朱慈炅起身,王坤连忙上前弯腰搀扶。朱慈炅走下丹陛,走向洞吾的那张沙盘平台,童声清亮平和。
“都来看看吧。”
秦良玉有些意外,但也跟随殿上文武围上了沙盘。朱慈炅只比沙盘高个脑袋,刘若愚命小监抬来紫檀踏台,高度恰与缅地沙盘平齐,将朱慈炅抱坐其上。
朱慈炅挽了好几下宽大的袖子,终于把小手露了出来,但长袖坠在沙盘上,依然很不方便,他手握“讨罪安民”玉圭,指向沙盘。

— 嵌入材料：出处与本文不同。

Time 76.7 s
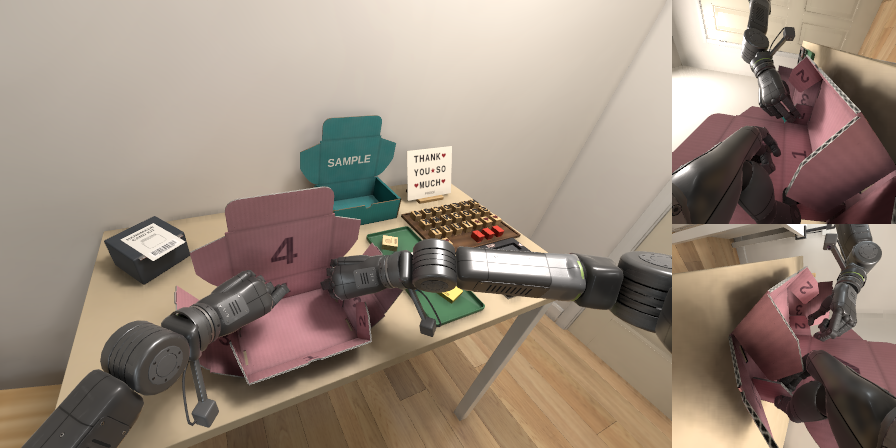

“这上面是三宣六慰的地盘,而今已经大部分归洞吾了。秦将军,请你说说为何不可战?”
秦良玉对沙盘非常好奇,但根据上面地名也很快看出了作用。
“陛下,我朝素以‘怀柔远人’为治政根本,陛下如果要强开战端,短期可行,长久必然为朝野掣肘,而征讨洞吾,绝非短期可行。此不可战者一。
西南初定,民心思安,若再启战端,民心恐有变。且辽东未平,鞑虏虎视,南北皆战本就不合兵法。此不可战者二。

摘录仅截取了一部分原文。